The details of EthiQal’s alternative insurance structure were being finalised and were subject to regulatory approval.

Brownlee said that “with the support of an investor”, EthiQal’s alternative insurance solution should avoid any potential gaps in cover for its clients. He added that EthiQal “remains a profitable business”.

‘No immediate concerns for policyholders’

The news of the liquidation is in stark contrast to the statements issued by the PA and Conduit Capital when CICL was placed under curatorship.

In a question-and answer document published on 1 August, the PA stated under the heading “Is my policy safe and why?”:

  • All policies remain safe at CICL provided that the curator can assist the insurer in restoring the financial soundness of the entity.
  • CICL is highly liquid and there are no immediate concerns for the policyholders that claims will not be settled.
  • The curator is currently in discussions with the CICL management and suitable investors for the recapitalisation of CICL. The curator intends to perform his duties and to investigate all options available in terms of governing legislation to assist CICL to be permitted to commence underwriting new insurance policies and to be released of its provisional curatorship.
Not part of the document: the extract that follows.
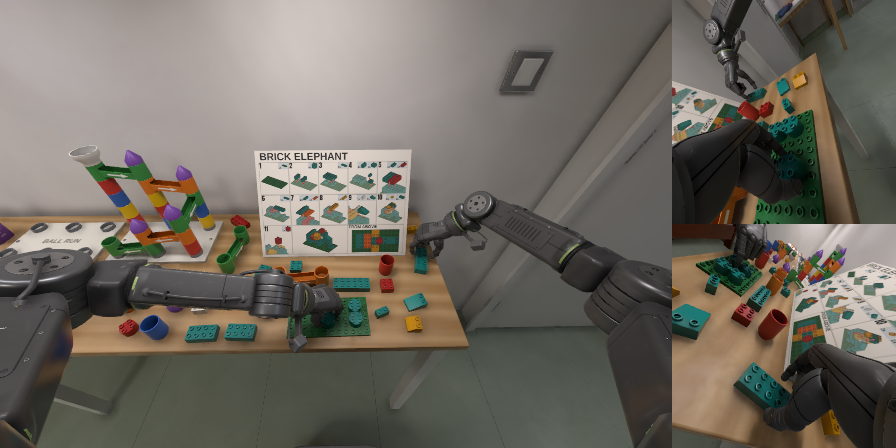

A statement issued by Conduit Capital on the same day included the following quotes from Conduit’s acting chief executive, Peter Todd:

“We believe the decision by the Prudential Authority was premature given the strong performance of the business over the past two years and given how close we are to concluding the recapitalisation of Constantia. We have received an offer from a new investor and are well advanced with a second investor, so the decision of the Prudential Authority has come as a surprise. We have worked actively to keep the PA abreast of these developments throughout the process.”
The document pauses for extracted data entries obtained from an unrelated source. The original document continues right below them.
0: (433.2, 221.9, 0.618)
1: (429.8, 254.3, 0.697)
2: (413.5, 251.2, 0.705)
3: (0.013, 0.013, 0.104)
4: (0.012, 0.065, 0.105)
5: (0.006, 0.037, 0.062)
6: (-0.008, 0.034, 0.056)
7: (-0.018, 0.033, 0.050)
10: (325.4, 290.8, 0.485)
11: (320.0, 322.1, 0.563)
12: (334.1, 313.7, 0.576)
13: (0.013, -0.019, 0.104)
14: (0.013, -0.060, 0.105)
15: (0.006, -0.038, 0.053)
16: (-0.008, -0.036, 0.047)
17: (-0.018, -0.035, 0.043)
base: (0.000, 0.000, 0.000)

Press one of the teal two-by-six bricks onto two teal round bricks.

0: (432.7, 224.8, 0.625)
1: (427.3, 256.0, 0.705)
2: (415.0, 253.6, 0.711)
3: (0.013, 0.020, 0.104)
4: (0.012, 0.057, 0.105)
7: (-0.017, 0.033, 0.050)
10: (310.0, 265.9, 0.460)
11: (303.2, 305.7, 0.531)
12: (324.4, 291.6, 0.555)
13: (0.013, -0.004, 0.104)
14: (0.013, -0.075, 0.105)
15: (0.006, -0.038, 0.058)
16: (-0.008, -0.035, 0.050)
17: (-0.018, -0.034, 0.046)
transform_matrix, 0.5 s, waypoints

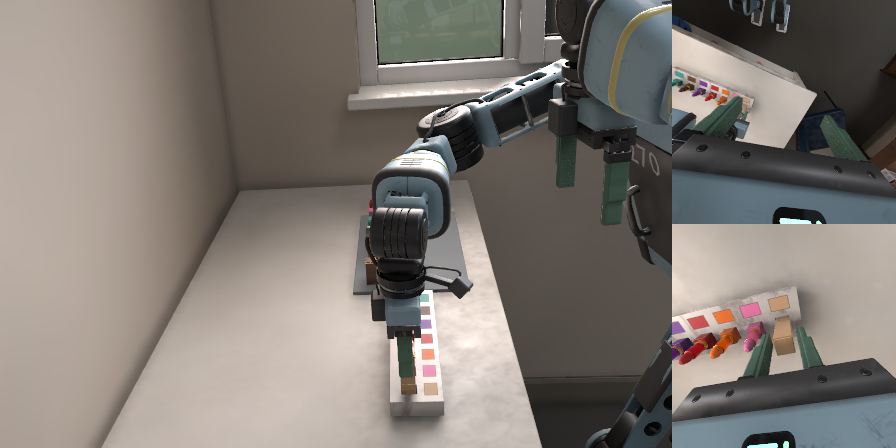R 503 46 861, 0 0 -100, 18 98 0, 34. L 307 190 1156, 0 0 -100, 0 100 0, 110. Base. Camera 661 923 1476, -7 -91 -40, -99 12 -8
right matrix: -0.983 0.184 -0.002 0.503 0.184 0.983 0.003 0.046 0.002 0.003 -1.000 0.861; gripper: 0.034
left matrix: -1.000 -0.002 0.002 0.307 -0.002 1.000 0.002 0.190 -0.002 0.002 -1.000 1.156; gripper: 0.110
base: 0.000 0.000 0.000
The statement also quoted Todd as saying: “The improved operating performance and increase in cash reserves means the business has sufficient resources to meet all current and future claims obligations. There is no reason for policyholders or partners to be concerned. The Prudential Authority has indicated its intention to support the recapitalisation and sees the appointment of the provisional curator as the means through which it can best support and expedite the conclusion of the process.”

3 thoughts on “Constantia’s policyholders with claims will have to join the queue of creditors if the insurer is liquidated

  1. How long will this take, my car is stuck at a Panelbeater shop, we not given any answers, The Panelbeater organization is not helpful, the only thing they care about is getting their money first before giving my car back.

    It was the agreement between the insurance and Panelbeater to fix the car, all cost approved between them, why now that i want my car, i am told to talk to my insurance.

    How do I get my car back, I work so hard to pay for my car and now im paying for a car that is not in my possession, bank doesn’t want to involve themselves, Broker is no longer picking up my calls or replying to my questions.

    Panelbeater no longer pick up my calls, I don’t know what to do, i just want my car back, and I don’t have the money to pay for if

  2. My car was written off and now I’m stuck without and car and I’m also not getting any feedback. This is really shocking. Im also paying for a car I don’t have. I’ve sent numerous emails to Constantia and the Mr. Desai with no feedback. How does a company go from cutorship to liquidation in a period of 3 weeks. It seems like we the customers are left to fend for ourselves.

  3. My car has been at the dealership since September. They wont release my car without any payment, and this is frustrating because repairs were authorized and now I am paying for a car that I havent used for almost 6 months now.